For this to happen, the interaction distance between lithium ions and these nitrogen-containing functional groups has to be incredibly small-;down to the nanometre scale.

"This means you need to very carefully design the structure of the nitrogen-containing carbon materials to maximize their ability to regulate the lithium ion flux," said Xufeng Zhou one of the corresponding authors of the study from the Advanced Li-ion Battery Engineering Laboratory at the Ningbo Institute of Materials Technology and Engineering.

The researchers have developed what they call porous carbon nitride microspheres, or PCNMs. The 'nitride' part is where the nitrogen comes in. These microspheres are structured such that they exhibit abundant nanopores, or holes on the scale of nanometres, as well as slightly larger ones on the scale of micrometres. When uniformly applied to the surface of a copper or lithium foil to form the negative electrode and tested in the LMB, formation of dendrites was effectively eliminated.

In tests, the researchers found that the LMB using a PCNM coated foil negative electrode achieved a high capacity retention of roughly 80 percent after more than 200 cycles of recharging.

The cause for these significant improvements, as explained by Prof, Zhaoping Liu, who has co-supervised this research, is that the PCNMs offer both physical and chemical improvements.

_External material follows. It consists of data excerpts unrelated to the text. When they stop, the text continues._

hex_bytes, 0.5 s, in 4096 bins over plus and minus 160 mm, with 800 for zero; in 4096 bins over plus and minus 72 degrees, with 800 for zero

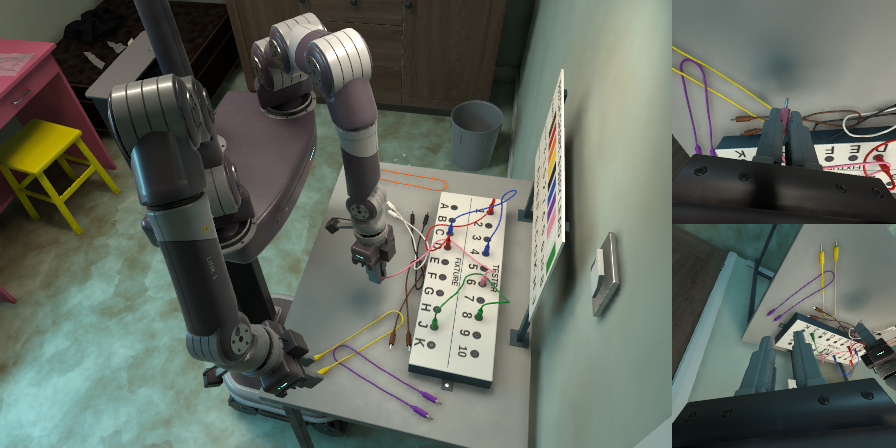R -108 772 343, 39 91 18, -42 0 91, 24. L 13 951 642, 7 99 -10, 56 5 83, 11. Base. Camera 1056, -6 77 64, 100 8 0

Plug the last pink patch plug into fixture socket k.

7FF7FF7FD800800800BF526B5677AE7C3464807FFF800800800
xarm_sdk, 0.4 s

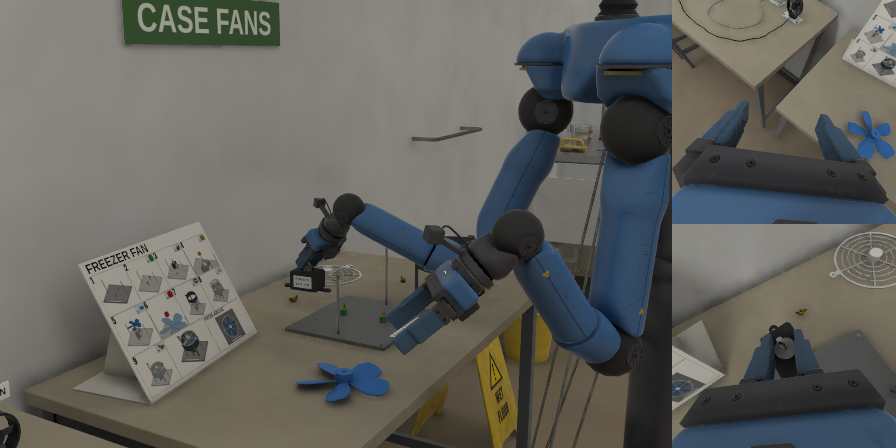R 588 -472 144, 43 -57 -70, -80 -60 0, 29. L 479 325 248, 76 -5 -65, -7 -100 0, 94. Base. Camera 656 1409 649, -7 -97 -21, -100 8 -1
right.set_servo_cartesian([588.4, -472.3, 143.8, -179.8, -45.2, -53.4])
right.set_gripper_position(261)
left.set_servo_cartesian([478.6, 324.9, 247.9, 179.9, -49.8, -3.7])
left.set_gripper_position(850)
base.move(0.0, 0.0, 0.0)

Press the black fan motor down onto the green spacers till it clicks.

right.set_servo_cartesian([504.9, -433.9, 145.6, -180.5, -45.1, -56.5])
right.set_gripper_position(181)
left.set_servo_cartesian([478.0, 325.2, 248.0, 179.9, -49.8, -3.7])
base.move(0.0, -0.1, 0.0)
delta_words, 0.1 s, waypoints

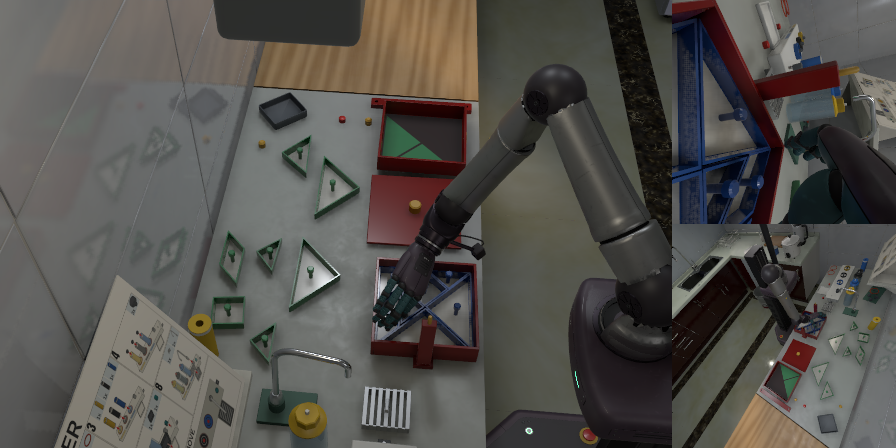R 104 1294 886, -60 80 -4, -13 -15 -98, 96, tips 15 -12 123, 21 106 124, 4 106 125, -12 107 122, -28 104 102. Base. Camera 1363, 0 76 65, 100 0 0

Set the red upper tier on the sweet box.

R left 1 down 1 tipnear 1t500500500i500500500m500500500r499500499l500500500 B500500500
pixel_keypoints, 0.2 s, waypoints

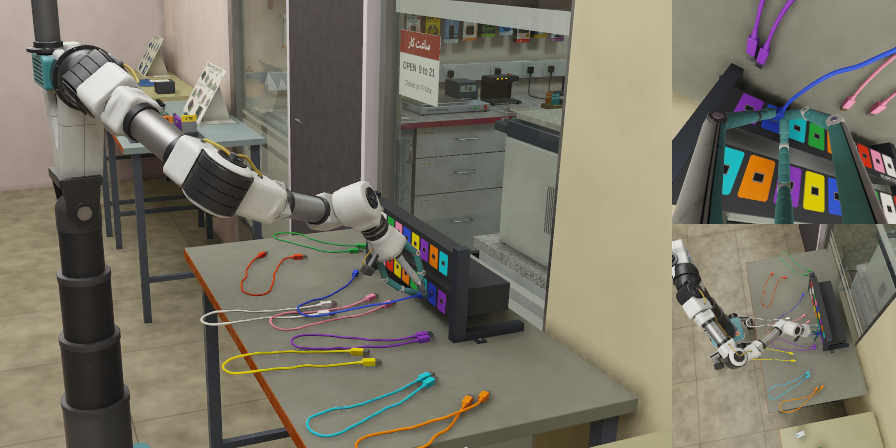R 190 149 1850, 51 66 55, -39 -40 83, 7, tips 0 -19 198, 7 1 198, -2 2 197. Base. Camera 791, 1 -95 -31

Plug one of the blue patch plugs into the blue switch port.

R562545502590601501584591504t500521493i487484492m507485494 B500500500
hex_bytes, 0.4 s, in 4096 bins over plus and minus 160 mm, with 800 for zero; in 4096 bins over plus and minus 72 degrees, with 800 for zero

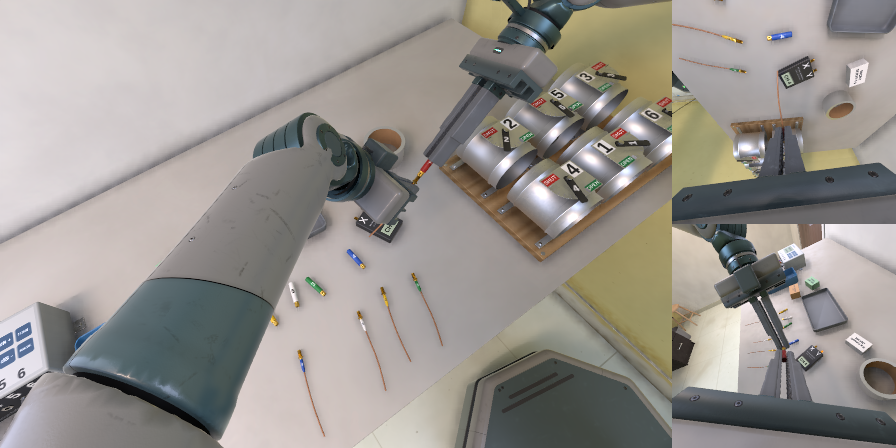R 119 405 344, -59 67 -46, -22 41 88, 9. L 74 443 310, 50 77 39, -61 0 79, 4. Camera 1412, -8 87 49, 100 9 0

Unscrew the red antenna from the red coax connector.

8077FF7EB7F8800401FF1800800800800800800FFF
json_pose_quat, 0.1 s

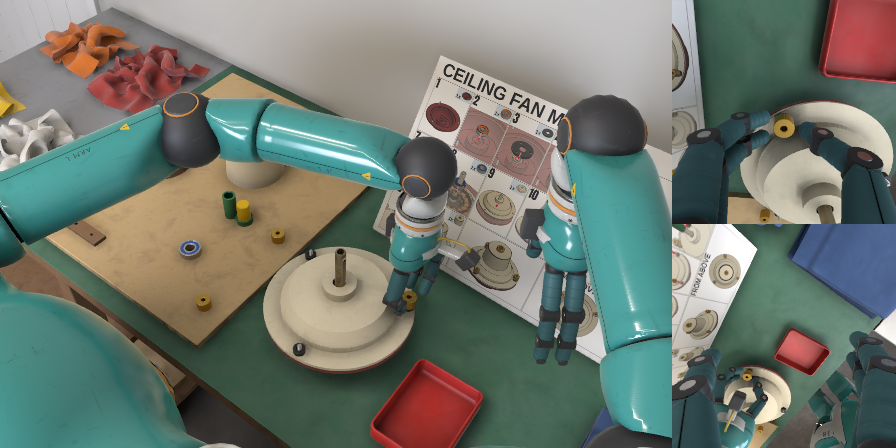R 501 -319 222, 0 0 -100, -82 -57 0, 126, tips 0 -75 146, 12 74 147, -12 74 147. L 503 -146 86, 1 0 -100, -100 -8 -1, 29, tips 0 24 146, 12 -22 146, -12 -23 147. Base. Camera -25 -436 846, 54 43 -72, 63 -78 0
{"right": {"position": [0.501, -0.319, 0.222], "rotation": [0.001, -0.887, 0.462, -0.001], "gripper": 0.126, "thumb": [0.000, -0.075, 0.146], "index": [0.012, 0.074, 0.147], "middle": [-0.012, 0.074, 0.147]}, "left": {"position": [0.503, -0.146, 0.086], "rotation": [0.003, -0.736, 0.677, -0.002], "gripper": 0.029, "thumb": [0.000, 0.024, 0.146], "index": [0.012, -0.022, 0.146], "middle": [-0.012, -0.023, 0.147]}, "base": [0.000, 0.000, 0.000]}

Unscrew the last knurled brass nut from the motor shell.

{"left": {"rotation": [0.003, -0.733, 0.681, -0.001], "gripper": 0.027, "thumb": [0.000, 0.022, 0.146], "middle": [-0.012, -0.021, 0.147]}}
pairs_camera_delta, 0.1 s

On the physical side, the 3D porous framework of the PCNMs is favourable for absorbing volume changes and for guiding lithium growth. Meanwhile chemically, the foil coating layer produces an effective interaction distance between the lithium ions and the nitrogen-containing functional groups to eliminate the irregularity of the lithium ion flux.

Prof. George Chen of the University of Nottingham in the UK points out that the findings from this research, particularly the established new mechanism for eliminating dendrite deposition, promise a long awaited and very much demanded stable and high capacity negative electrode that can help improve not only various LMBs, but also the supercapattery that is a hybrid device combining the merits of rechargeable battery and supercapacitor.